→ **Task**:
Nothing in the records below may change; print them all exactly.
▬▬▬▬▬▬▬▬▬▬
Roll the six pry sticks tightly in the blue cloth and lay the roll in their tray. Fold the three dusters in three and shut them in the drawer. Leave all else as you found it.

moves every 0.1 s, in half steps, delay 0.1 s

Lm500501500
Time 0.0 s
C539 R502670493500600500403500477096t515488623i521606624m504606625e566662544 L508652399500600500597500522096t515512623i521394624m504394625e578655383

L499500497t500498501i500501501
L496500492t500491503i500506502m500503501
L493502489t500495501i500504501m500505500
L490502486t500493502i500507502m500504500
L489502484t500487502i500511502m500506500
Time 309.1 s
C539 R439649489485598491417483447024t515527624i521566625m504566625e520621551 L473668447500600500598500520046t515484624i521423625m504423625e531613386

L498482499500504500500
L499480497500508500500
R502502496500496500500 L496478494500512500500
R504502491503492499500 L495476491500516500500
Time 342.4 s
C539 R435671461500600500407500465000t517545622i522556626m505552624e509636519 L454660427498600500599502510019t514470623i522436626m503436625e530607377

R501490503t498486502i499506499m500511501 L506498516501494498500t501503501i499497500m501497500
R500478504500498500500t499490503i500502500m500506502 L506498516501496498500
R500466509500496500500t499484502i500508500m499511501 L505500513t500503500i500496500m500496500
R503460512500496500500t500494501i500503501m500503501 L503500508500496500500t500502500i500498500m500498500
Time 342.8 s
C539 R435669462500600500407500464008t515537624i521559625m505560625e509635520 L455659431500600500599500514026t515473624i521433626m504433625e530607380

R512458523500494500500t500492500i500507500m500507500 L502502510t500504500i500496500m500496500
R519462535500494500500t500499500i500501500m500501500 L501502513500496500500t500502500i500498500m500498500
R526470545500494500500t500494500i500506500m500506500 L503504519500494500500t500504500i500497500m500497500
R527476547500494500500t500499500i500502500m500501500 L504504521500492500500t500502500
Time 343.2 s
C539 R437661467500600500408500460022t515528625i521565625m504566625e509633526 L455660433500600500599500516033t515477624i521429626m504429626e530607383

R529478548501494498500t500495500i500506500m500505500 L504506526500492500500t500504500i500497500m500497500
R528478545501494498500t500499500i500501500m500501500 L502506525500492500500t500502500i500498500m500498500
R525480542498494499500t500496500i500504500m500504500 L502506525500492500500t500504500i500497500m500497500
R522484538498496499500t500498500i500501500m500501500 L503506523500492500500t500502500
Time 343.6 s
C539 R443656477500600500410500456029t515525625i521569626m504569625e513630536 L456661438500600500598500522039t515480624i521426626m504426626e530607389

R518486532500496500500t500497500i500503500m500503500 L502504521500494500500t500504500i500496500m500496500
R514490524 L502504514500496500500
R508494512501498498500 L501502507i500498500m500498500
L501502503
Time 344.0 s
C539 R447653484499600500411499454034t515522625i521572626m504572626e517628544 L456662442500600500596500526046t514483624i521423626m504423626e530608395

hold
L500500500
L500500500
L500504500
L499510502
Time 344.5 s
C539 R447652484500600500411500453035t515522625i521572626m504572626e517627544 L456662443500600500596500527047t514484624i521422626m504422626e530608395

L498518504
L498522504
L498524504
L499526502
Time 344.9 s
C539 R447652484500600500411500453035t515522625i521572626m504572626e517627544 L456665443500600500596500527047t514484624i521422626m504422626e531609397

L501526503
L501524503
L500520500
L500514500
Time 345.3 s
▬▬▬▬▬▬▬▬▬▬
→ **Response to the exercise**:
Roll the six pry sticks tightly in the blue cloth and lay the roll in their tray. Fold the three dusters in three and shut them in the drawer. Leave all else as you found it.

moves every 0.1 s, in half steps, delay 0.1 s

Lm500501500
Time 0.0 s
C539 R502670493500600500403500477096t515488623i521606624m504606625e566662544 L508652399500600500597500522096t515512623i521394624m504394625e578655383

L499500497t500498501i500501501
L496500492t500491503i500506502m500503501
L493502489t500495501i500504501m500505500
L490502486t500493502i500507502m500504500
L489502484t500487502i500511502m500506500
Time 309.1 s
C539 R439649489485598491417483447024t515527624i521566625m504566625e520621551 L473668447500600500598500520046t515484624i521423625m504423625e531613386

L498482499500504500500
L499480497500508500500
R502502496500496500500 L496478494500512500500
R504502491503492499500 L495476491500516500500
Time 342.4 s
C539 R435671461500600500407500465000t517545622i522556626m505552624e509636519 L454660427498600500599502510019t514470623i522436626m503436625e530607377

R501490503t498486502i499506499m500511501 L506498516501494498500t501503501i499497500m501497500
R500478504500498500500t499490503i500502500m500506502 L506498516501496498500
R500466509500496500500t499484502i500508500m499511501 L505500513t500503500i500496500m500496500
R503460512500496500500t500494501i500503501m500503501 L503500508500496500500t500502500i500498500m500498500
Time 342.8 s
C539 R435669462500600500407500464008t515537624i521559625m505560625e509635520 L455659431500600500599500514026t515473624i521433626m504433625e530607380

R512458523500494500500t500492500i500507500m500507500 L502502510t500504500i500496500m500496500
R519462535500494500500t500499500i500501500m500501500 L501502513500496500500t500502500i500498500m500498500
R526470545500494500500t500494500i500506500m500506500 L503504519500494500500t500504500i500497500m500497500
R527476547500494500500t500499500i500502500m500501500 L504504521500492500500t500502500
Time 343.2 s
C539 R437661467500600500408500460022t515528625i521565625m504566625e509633526 L455660433500600500599500516033t515477624i521429626m504429626e530607383

R529478548501494498500t500495500i500506500m500505500 L504506526500492500500t500504500i500497500m500497500
R528478545501494498500t500499500i500501500m500501500 L502506525500492500500t500502500i500498500m500498500
R525480542498494499500t500496500i500504500m500504500 L502506525500492500500t500504500i500497500m500497500
R522484538498496499500t500498500i500501500m500501500 L503506523500492500500t500502500
Time 343.6 s
C539 R443656477500600500410500456029t515525625i521569626m504569625e513630536 L456661438500600500598500522039t515480624i521426626m504426626e530607389

R518486532500496500500t500497500i500503500m500503500 L502504521500494500500t500504500i500496500m500496500
R514490524 L502504514500496500500
R508494512501498498500 L501502507i500498500m500498500
L501502503
Time 344.0 s
C539 R447653484499600500411499454034t515522625i521572626m504572626e517628544 L456662442500600500596500526046t514483624i521423626m504423626e530608395

hold
L500500500
L500500500
L500504500
L499510502
Time 344.5 s
C539 R447652484500600500411500453035t515522625i521572626m504572626e517627544 L456662443500600500596500527047t514484624i521422626m504422626e530608395

L498518504
L498522504
L498524504
L499526502
Time 344.9 s
C539 R447652484500600500411500453035t515522625i521572626m504572626e517627544 L456665443500600500596500527047t514484624i521422626m504422626e531609397

L501526503
L501524503
L500520500
L500514500
Time 345.3 s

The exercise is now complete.